Food

The Find: Café Glacé's Persian pizza is a cheesy delight

CookingLifestyle and LeisureTehran (Iran)

The sign in Café Glacé's all-glass storefront says "Persian pizza." Now, if you were a canny Los Angeles food explorer, you'd probably suspect that this was an awkward translation of some traditional Persian dish. Maybe, you'd think, you will discover some exciting-flavored flatbread or a topped pita — some ancient Persian treasure hiding behind the Western name.

But you'd be wrong, because this is an honest-to-God, full-blooded, American-style pizza, with bell peppers and melted cheese and everything. But this is also pizza freed of any obligations of authenticity. It's not authentically New York, nor authentically Neapolitan, nor is it trying to be. It's made by Iranians for Iranians, guided by a distinctive, charmingly un-Italian aesthetic.

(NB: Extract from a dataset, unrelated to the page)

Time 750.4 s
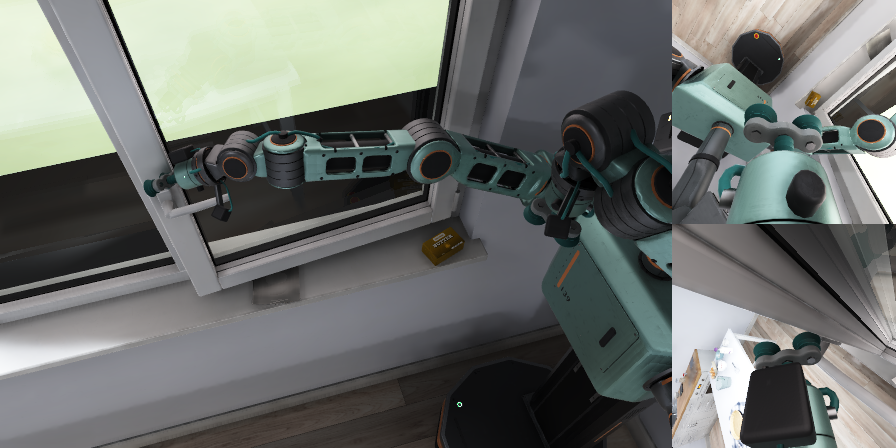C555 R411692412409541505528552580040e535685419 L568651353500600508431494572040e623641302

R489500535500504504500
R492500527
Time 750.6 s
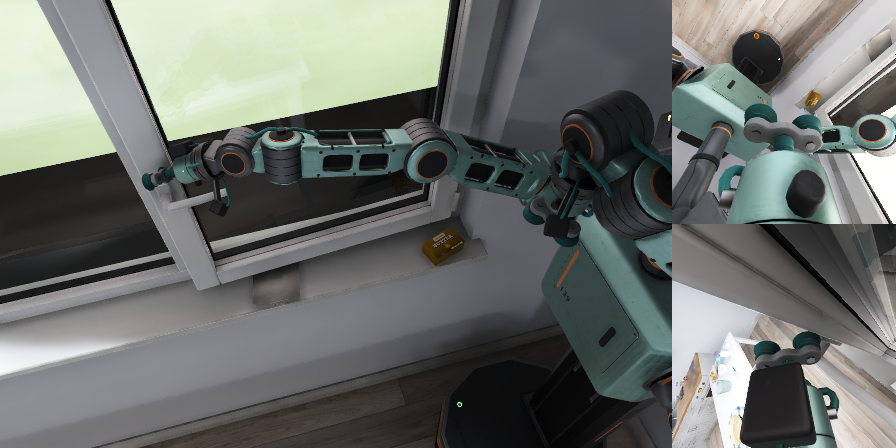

The crust is half-crisp, half-soft, a thickish, sort of spongy affair. Somebody searching for a more flash description might call it "focaccia-like," but let's be honest: If it's like anything, it's like a supermarket frozen pizza — a Celeste, maybe. But it's also fantastic: fresh, abundant, texturally complicated, made lovingly and painstakingly. It feels like some brilliant Persian cook had a frozen supermarket pizza and liked the basic idea but was inspired to make it better, to remake it and remake it again, until it became this: a tiny, pita-sized, spongy-crusted, adorable jot of a pizza, piled high with carefully cubed toppings and soft melted cheese.

This is pizza like you'd find all over the streets of Tehran, explains owner Sam Alishahi. There's no tomato sauce, just the slightest touch of ketchup — it's the Persian style, says Alishahi. The cheese is fresh and white and just on the cusp between juicy and oily. The top is intensely brown with a baked cheese crust; little, intense streaks of oregano peer out from beneath the brown cheese-crackle.

Alishahi's father, Eddie Alishahi, advances toward you with two cafeteria squeeze bottles, which turn out to contain ketchup and ranch dressing. Ranch? Yup, ranch. He seems to think that a squirt of each will vastly improve the pizza, and you know what? He's right.

Café Glacé, explains Sam Alishahi, is a casual place, a real sandwich shop. Witness chips o panir: Lay's potato chips topped with toasty melted mozzarella, a snack food popular in Tehran. "You could call it Persian nachos," says Alishahi. "It's a late-night snack food; college students come and eat it all night long," an indication of Café Glacé's proximity to the UCLA campus.

Then there are the sandwiches. It's not some dashed-together affair but a carefully thought out sandwich, an orchestrated sandwich. They're designed by Parvin Peykani — Alishahi's mother-in-law and the mistress of the kitchen. "In Tehran, she was a homemaker," says Alishahi. "She cooked food every day, and everybody would come over and eat it. She's a feeder. She loves to feed the whole family; she loves taking care of people."

The kotlet sandwich is centered on a few flattened patties of potatoes and ground beef. It's starchy and herbaceous and soft, and the sandwich is carefully arranged around it. First comes the bread, toasted and crisp on the outside, soft on the inside. Then the lettuce — absolutely crisp. Then the tomatoes and kotlet — soft and soft. Then the Persian pickles — crisp again and zippy. Then the bread again, soft-crisp. It's alternating layers of crisp-soft, crisp-soft, very consciously created.

If you get really lucky, Peykani will take a shine to you and steer you toward the olvieh sandwich. Olvieh is Persian potato salad, with a gently amped-up warmth and savor from shredded chicken breast. It's an amazing sandwich — full of very fresh ingredients, cooked to preserve their distinctive textures, combined into a heart-warming gestalt. Peykani is obviously proud of her olvieh; she occasionally does a little dance of excitement when she brings you an olvieh sandwich.

There's so much more. There's the Iranian hot dog sandwiches, made with "real German hot dogs," brags Peykani. There's excellent fresh fruit juices and majoon, a shake made with bananas, dates, milk, ice cream and pistachios that satisfies and sticks to your ribs.

And now we have Persian pizza with ranch dressing and ketchup. Eat it up already.